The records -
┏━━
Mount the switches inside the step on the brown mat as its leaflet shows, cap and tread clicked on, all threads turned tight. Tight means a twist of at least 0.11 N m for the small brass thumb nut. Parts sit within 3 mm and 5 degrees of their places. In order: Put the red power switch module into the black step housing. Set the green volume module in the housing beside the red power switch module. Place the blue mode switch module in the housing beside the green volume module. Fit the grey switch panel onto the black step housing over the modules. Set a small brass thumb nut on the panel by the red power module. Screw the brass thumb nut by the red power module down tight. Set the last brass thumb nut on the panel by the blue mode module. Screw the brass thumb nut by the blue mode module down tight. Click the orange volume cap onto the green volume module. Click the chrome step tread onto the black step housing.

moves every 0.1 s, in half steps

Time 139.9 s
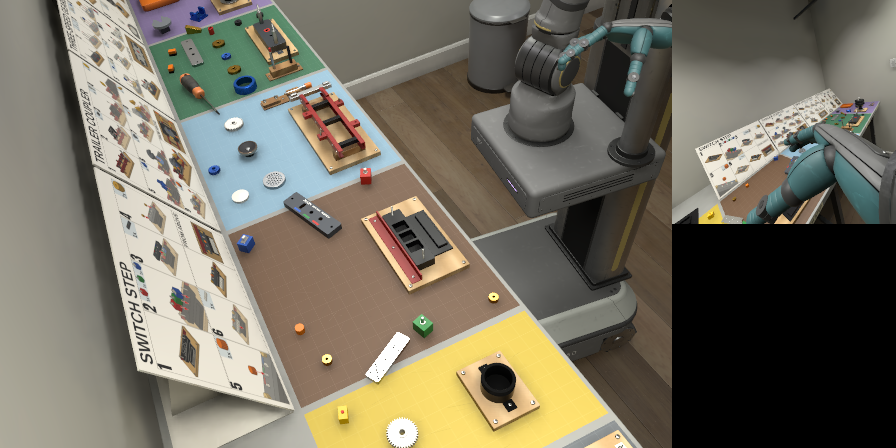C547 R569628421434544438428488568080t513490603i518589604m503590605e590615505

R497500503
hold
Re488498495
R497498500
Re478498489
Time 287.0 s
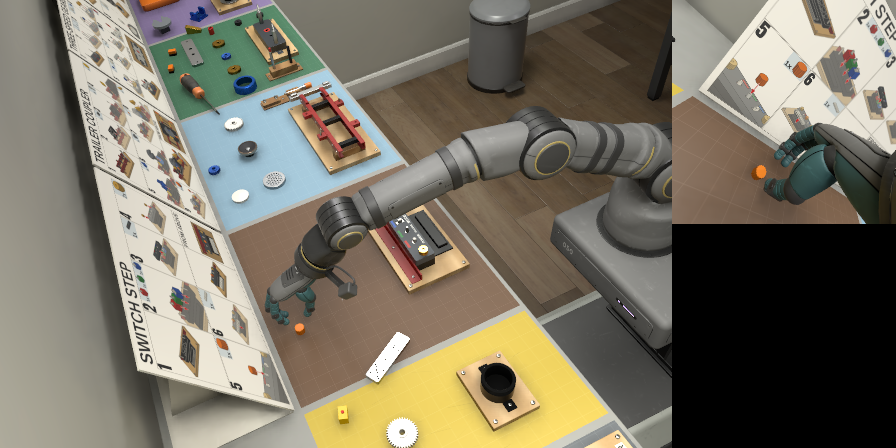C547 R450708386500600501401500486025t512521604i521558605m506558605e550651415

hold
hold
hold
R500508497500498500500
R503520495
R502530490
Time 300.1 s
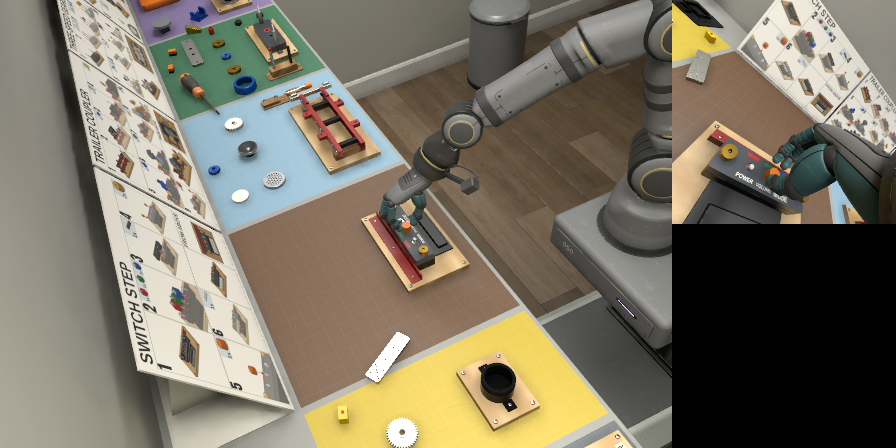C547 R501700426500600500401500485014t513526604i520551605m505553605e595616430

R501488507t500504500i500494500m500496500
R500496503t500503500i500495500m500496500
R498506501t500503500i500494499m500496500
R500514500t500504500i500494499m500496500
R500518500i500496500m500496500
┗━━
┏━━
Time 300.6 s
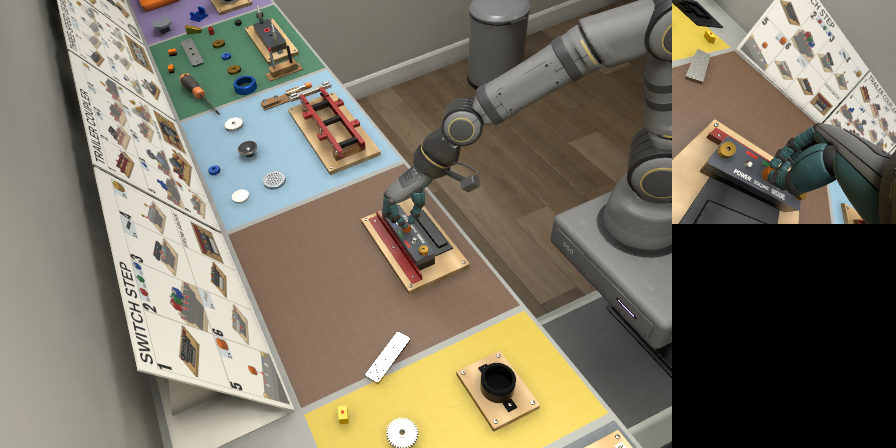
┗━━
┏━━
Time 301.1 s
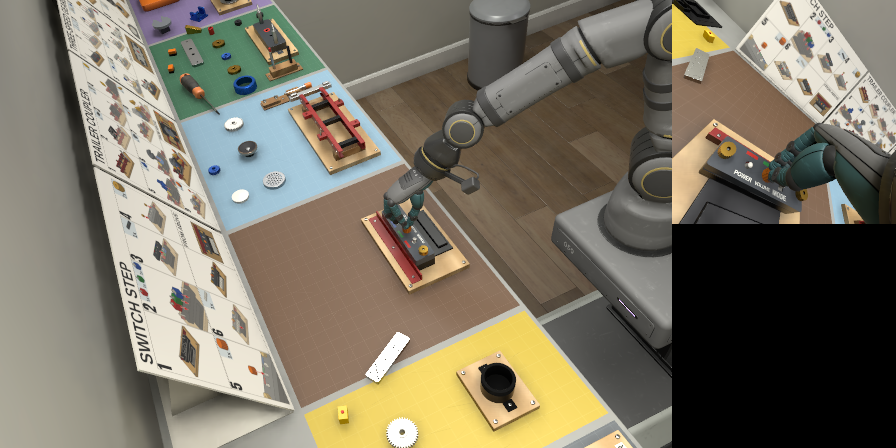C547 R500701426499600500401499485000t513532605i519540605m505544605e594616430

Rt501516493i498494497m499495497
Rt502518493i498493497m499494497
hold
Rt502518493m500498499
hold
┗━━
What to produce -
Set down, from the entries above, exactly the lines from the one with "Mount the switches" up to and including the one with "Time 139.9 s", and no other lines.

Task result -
Mount the switches inside the step on the brown mat as its leaflet shows, cap and tread clicked on, all threads turned tight. Tight means a twist of at least 0.11 N m for the small brass thumb nut. Parts sit within 3 mm and 5 degrees of their places. In order: Put the red power switch module into the black step housing. Set the green volume module in the housing beside the red power switch module. Place the blue mode switch module in the housing beside the green volume module. Fit the grey switch panel onto the black step housing over the modules. Set a small brass thumb nut on the panel by the red power module. Screw the brass thumb nut by the red power module down tight. Set the last brass thumb nut on the panel by the blue mode module. Screw the brass thumb nut by the blue mode module down tight. Click the orange volume cap onto the green volume module. Click the chrome step tread onto the black step housing.

moves every 0.1 s, in half steps

Time 139.9 s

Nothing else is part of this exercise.